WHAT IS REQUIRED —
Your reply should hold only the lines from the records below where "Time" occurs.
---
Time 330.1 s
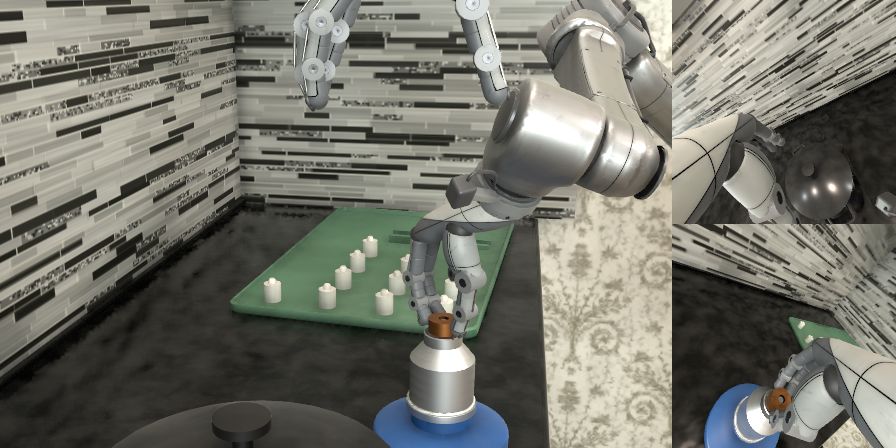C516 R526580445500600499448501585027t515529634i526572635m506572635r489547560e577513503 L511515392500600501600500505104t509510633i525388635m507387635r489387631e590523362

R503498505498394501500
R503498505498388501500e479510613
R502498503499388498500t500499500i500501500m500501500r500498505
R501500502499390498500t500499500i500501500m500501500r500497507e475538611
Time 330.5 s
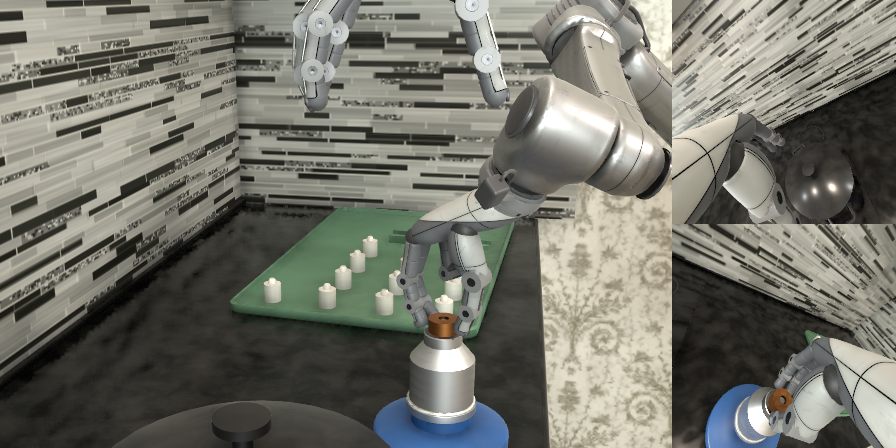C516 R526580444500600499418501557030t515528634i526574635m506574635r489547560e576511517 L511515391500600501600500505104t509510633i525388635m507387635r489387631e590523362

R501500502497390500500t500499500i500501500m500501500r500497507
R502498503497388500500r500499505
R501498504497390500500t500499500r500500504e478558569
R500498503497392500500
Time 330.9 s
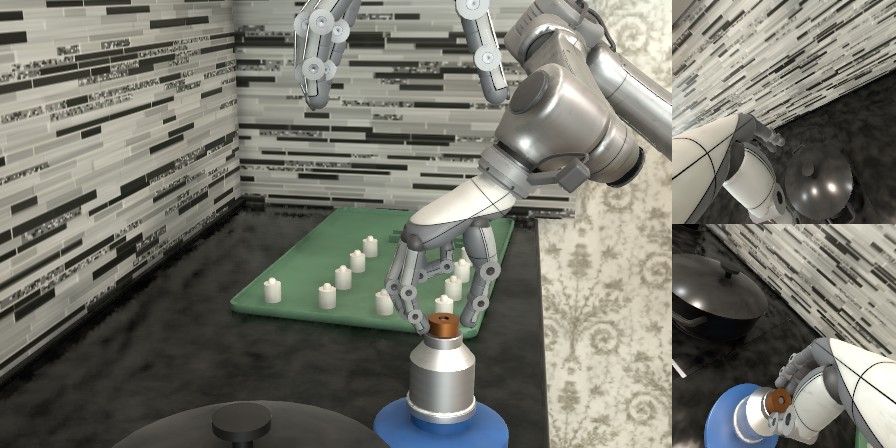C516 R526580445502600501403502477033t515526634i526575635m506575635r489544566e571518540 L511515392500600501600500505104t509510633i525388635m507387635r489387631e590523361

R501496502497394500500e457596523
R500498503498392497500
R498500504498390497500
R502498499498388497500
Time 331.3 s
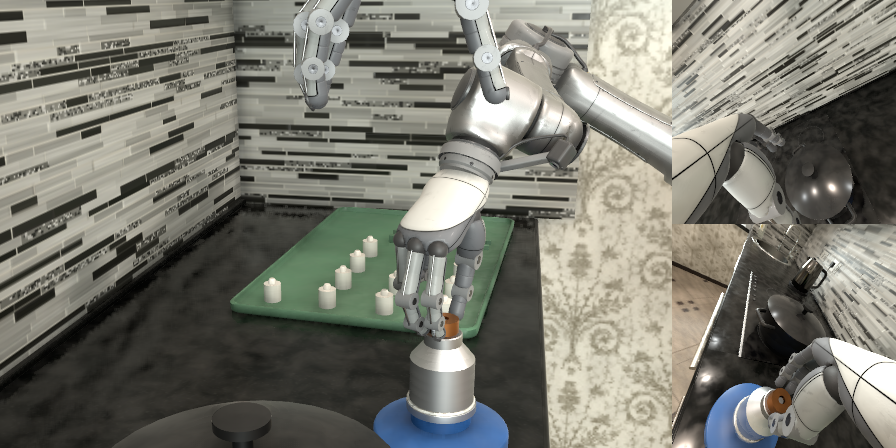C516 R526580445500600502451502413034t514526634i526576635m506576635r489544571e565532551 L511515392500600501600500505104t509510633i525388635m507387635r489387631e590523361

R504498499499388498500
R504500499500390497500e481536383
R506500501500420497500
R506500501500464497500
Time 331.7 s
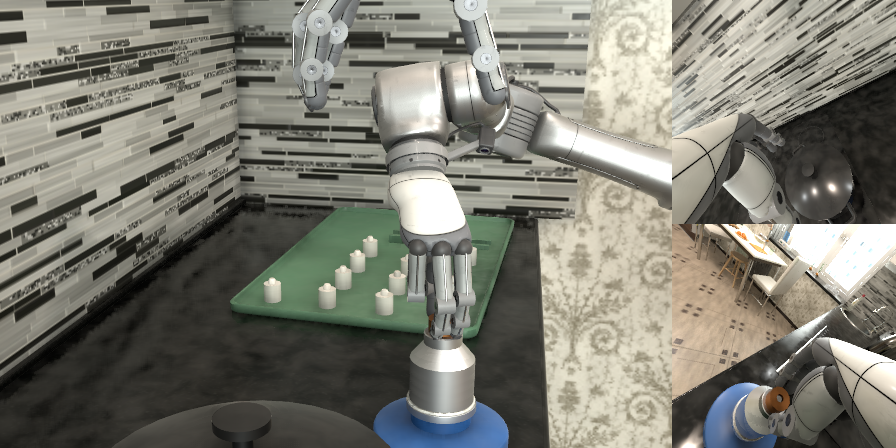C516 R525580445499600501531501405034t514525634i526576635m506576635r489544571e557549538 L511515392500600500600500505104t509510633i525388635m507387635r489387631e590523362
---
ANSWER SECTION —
Time 330.1 s
Time 330.5 s
Time 330.9 s
Time 331.3 s
Time 331.7 s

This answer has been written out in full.